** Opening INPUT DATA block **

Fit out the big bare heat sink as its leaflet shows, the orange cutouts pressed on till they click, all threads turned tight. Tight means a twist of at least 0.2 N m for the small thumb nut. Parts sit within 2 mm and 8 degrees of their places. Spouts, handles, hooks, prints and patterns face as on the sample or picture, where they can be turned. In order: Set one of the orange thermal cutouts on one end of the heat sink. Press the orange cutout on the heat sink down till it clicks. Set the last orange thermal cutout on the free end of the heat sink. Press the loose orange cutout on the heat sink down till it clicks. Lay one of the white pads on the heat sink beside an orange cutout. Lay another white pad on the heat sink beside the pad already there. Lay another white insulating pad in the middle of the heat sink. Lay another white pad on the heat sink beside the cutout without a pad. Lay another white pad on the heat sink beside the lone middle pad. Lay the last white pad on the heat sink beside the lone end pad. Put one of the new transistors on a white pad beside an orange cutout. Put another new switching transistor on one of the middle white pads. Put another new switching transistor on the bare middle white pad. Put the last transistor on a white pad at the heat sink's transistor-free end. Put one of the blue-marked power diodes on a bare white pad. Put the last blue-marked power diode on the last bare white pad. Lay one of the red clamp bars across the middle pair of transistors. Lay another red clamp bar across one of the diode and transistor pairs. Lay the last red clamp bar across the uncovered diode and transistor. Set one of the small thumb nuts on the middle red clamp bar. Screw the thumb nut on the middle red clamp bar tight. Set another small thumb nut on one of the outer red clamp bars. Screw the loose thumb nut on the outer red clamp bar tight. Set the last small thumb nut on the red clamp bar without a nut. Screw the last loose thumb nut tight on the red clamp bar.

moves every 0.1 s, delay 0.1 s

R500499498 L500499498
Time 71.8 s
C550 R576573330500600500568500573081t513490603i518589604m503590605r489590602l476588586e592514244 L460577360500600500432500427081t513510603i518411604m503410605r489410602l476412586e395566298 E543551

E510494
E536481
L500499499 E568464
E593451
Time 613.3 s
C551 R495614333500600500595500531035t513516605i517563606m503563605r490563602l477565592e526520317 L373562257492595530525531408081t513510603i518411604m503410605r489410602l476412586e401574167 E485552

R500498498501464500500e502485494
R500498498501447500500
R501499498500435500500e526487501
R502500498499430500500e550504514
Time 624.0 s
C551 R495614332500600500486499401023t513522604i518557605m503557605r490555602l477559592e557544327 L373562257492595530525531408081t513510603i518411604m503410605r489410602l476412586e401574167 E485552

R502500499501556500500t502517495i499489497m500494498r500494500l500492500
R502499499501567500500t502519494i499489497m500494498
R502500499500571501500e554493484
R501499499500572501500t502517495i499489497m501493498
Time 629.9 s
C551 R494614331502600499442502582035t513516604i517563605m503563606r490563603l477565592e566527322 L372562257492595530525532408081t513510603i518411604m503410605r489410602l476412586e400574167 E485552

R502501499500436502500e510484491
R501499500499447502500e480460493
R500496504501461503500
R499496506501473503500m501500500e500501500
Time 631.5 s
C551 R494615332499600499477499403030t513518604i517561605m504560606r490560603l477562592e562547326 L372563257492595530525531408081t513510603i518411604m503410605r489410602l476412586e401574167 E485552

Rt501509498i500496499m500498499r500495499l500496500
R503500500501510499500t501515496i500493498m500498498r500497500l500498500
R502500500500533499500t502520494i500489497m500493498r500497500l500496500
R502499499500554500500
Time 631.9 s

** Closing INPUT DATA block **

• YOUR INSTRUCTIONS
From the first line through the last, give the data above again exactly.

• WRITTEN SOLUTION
Fit out the big bare heat sink as its leaflet shows, the orange cutouts pressed on till they click, all threads turned tight. Tight means a twist of at least 0.2 N m for the small thumb nut. Parts sit within 2 mm and 8 degrees of their places. Spouts, handles, hooks, prints and patterns face as on the sample or picture, where they can be turned. In order: Set one of the orange thermal cutouts on one end of the heat sink. Press the orange cutout on the heat sink down till it clicks. Set the last orange thermal cutout on the free end of the heat sink. Press the loose orange cutout on the heat sink down till it clicks. Lay one of the white pads on the heat sink beside an orange cutout. Lay another white pad on the heat sink beside the pad already there. Lay another white insulating pad in the middle of the heat sink. Lay another white pad on the heat sink beside the cutout without a pad. Lay another white pad on the heat sink beside the lone middle pad. Lay the last white pad on the heat sink beside the lone end pad. Put one of the new transistors on a white pad beside an orange cutout. Put another new switching transistor on one of the middle white pads. Put another new switching transistor on the bare middle white pad. Put the last transistor on a white pad at the heat sink's transistor-free end. Put one of the blue-marked power diodes on a bare white pad. Put the last blue-marked power diode on the last bare white pad. Lay one of the red clamp bars across the middle pair of transistors. Lay another red clamp bar across one of the diode and transistor pairs. Lay the last red clamp bar across the uncovered diode and transistor. Set one of the small thumb nuts on the middle red clamp bar. Screw the thumb nut on the middle red clamp bar tight. Set another small thumb nut on one of the outer red clamp bars. Screw the loose thumb nut on the outer red clamp bar tight. Set the last small thumb nut on the red clamp bar without a nut. Screw the last loose thumb nut tight on the red clamp bar.

moves every 0.1 s, delay 0.1 s

R500499498 L500499498
Time 71.8 s
C550 R576573330500600500568500573081t513490603i518589604m503590605r489590602l476588586e592514244 L460577360500600500432500427081t513510603i518411604m503410605r489410602l476412586e395566298 E543551

E510494
E536481
L500499499 E568464
E593451
Time 613.3 s
C551 R495614333500600500595500531035t513516605i517563606m503563605r490563602l477565592e526520317 L373562257492595530525531408081t513510603i518411604m503410605r489410602l476412586e401574167 E485552

R500498498501464500500e502485494
R500498498501447500500
R501499498500435500500e526487501
R502500498499430500500e550504514
Time 624.0 s
C551 R495614332500600500486499401023t513522604i518557605m503557605r490555602l477559592e557544327 L373562257492595530525531408081t513510603i518411604m503410605r489410602l476412586e401574167 E485552

R502500499501556500500t502517495i499489497m500494498r500494500l500492500
R502499499501567500500t502519494i499489497m500494498
R502500499500571501500e554493484
R501499499500572501500t502517495i499489497m501493498
Time 629.9 s
C551 R494614331502600499442502582035t513516604i517563605m503563606r490563603l477565592e566527322 L372562257492595530525532408081t513510603i518411604m503410605r489410602l476412586e400574167 E485552

R502501499500436502500e510484491
R501499500499447502500e480460493
R500496504501461503500
R499496506501473503500m501500500e500501500
Time 631.5 s
C551 R494615332499600499477499403030t513518604i517561605m504560606r490560603l477562592e562547326 L372563257492595530525531408081t513510603i518411604m503410605r489410602l476412586e401574167 E485552

Rt501509498i500496499m500498499r500495499l500496500
R503500500501510499500t501515496i500493498m500498498r500497500l500498500
R502500500500533499500t502520494i500489497m500493498r500497500l500496500
R502499499500554500500
Time 631.9 s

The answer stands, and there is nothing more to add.